2. Eliminating waste. 

Once the scale is known, the smallest waste becomes a considerable cost, which is why manufacturing companies are professional at keeping waste to a minimum. Every time the AI runs, it costs something or the other. A predictive model may be quick enough on a laptop to miss small carelessness results in the code but become a swollen data hog when deployed across the firm. If a lead-scoring model is built, that tells salespeople how valuable a lead maybe, by setting points to each lead in their CRM, how frequently should it update? Should the system refresh the data at any moment, one of the customers performs a relevant action? Or is it possible to reduce the number of refreshes and save on data costs by updating lead scores right before the team determines its engagement strategy?

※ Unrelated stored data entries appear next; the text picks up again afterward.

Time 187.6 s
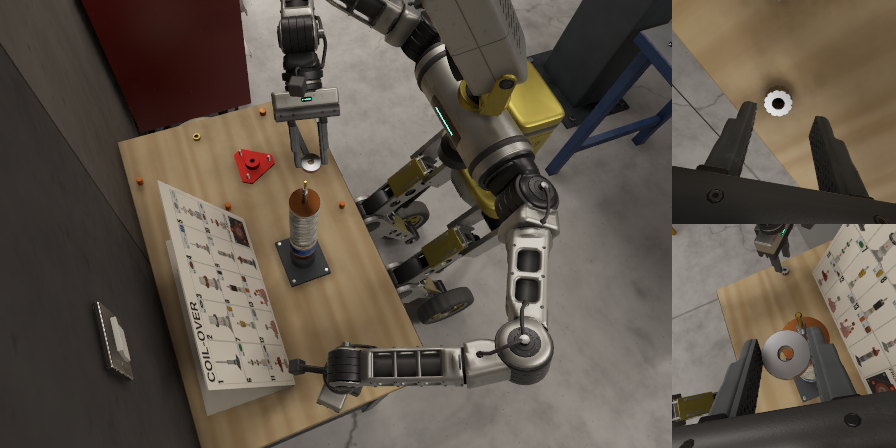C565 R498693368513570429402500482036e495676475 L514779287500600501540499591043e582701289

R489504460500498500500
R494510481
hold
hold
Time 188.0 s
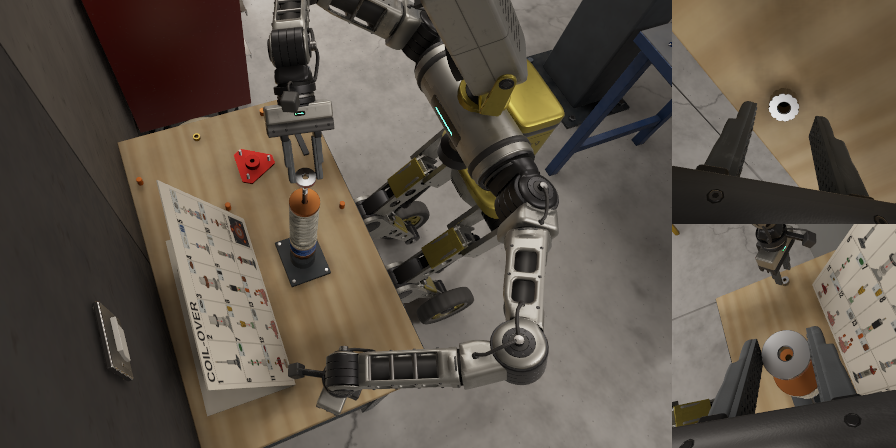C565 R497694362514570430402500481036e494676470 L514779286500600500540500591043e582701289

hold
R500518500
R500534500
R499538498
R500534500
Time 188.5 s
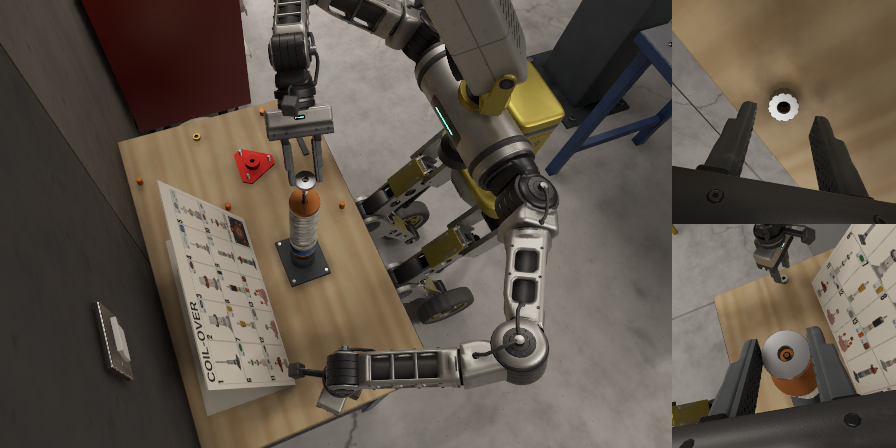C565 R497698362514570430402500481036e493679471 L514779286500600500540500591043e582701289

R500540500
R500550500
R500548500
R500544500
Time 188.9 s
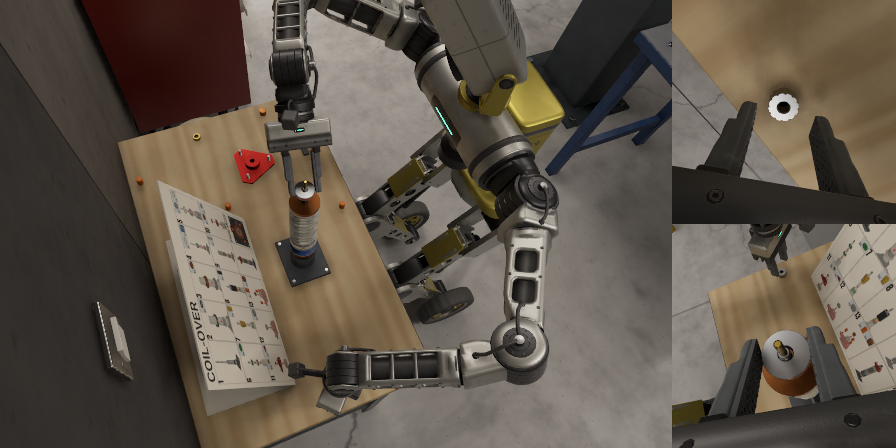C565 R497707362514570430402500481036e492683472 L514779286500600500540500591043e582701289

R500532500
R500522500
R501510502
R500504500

3. Accepting total quality assurance. 

Factories will produce some amount of faulty output. When small errors happen at scale, it produces costly results. This is why manufacturers design, staff, and maintain each assembly line with the expectation of defects in mind. Every person and part is carefully placed to minimize hard output. The AI will have faults. It will subsequently call a good lead a lousy lead or forecast a customer will agitate the day before they sign a six-month contract extension. It is a must to detect and repair those defects before errors compound. They are designing the system with total quality management in mind. Defining the quality expectations so that it is possible to measure them, determining where errors can occur and how to configure the system to minimize them.

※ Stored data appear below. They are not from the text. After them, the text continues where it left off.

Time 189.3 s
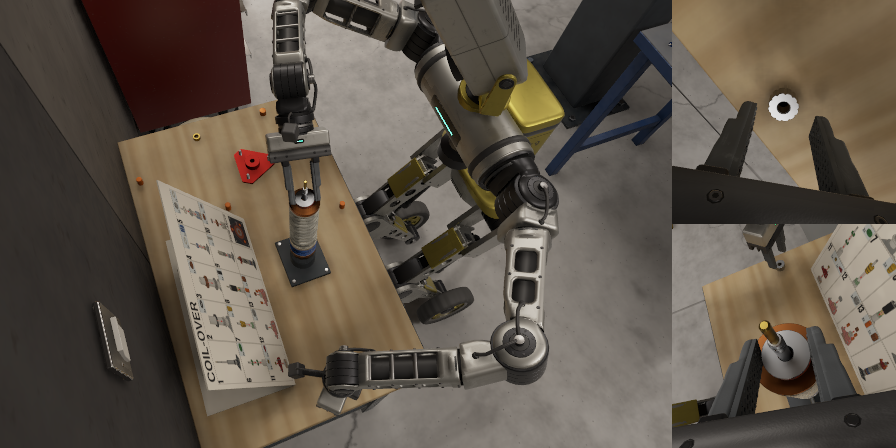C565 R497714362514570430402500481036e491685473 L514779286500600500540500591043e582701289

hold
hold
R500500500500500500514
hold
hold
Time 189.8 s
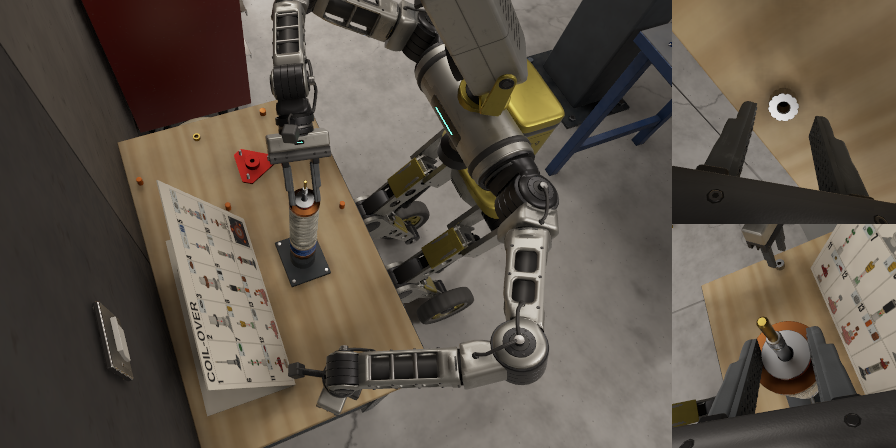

4. Creating feedback procedures. 

A feedback mechanism is needed that can test and detect the AI’s errors. Furthermore, it is needed to design the system so that it is repairable. If designing is not made for it is it for serviceability, it will let us understand when it shatters or how or where it has shattered. The aim should be to make a system that can keep functioning after it detects an error. Nobody wants to entirely depend on the data scientists who made the model keep altering it every time it breaks. Data scientists make lousy and, more importantly, unhappy restoration people.

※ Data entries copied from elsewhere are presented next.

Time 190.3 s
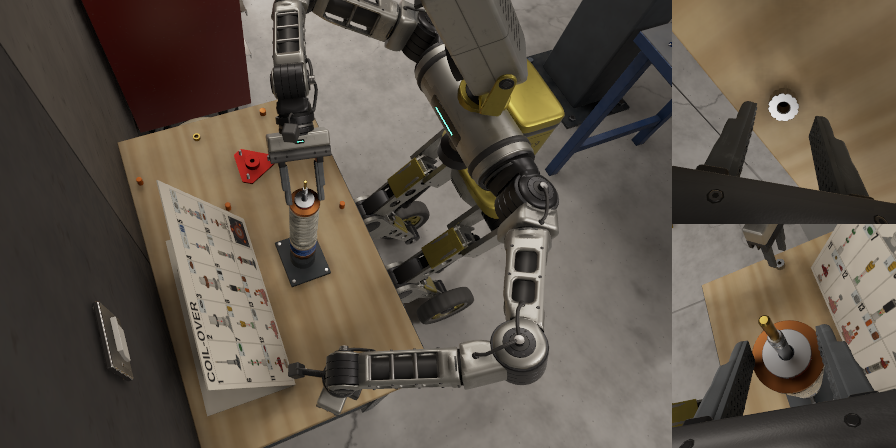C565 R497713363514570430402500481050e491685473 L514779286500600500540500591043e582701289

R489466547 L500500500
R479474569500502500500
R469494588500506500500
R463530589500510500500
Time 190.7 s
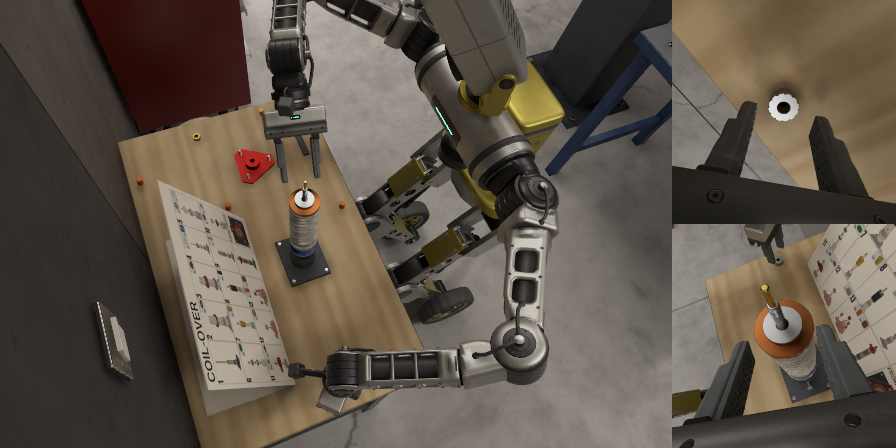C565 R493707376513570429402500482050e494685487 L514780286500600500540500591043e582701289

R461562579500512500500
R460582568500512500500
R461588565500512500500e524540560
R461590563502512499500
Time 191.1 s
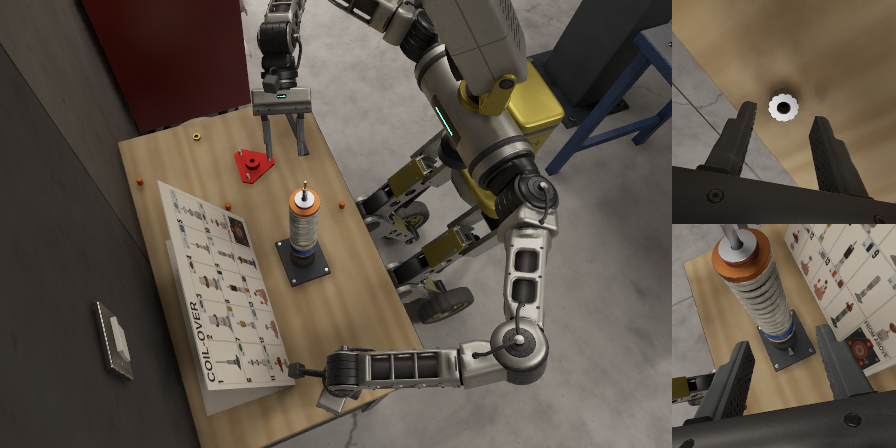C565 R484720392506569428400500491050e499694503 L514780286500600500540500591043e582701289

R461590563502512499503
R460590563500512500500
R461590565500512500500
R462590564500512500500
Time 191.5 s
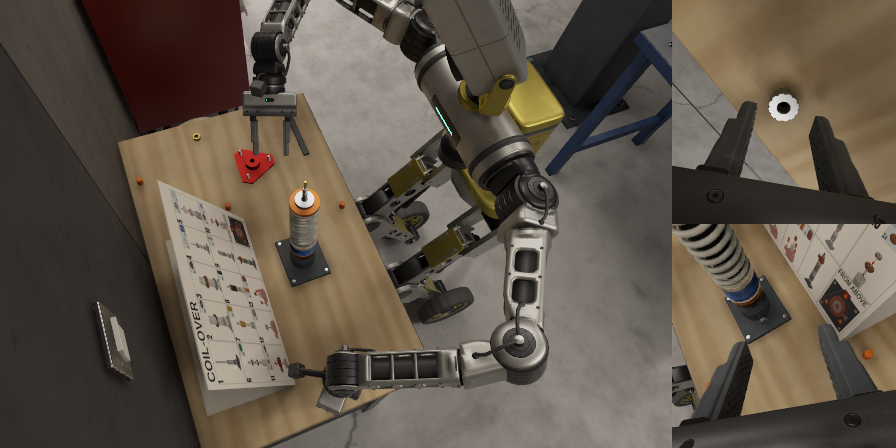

Sales teams with lead scoring implanted in their CRMs can click a thumbs up or thumbs down icon to respond to devices. This kind of response can be processed and checked continuously and used to escort upgrades.

Artificial Intelligence is a big focus for many organizations today, significantly as organizations increase their automation in response to world events. There is sizeable value in standing on the giants’ shoulders in the industry who have learned from several decades of manufacturing experiments. The aim is to standardize the prototype-to-production journey with the best processes and a continuous improvement mindset. As the navigation through the journey toward operationalized AI, it is not required to depend on prototype designers to manufacture and distribute their innovations. Keep the inventors inventing. Develop the right skillsets and experience with guidance from the manufacturing floor to take those innovations, scale them, and ensure that their result is consistent, high quality, and worth the investment.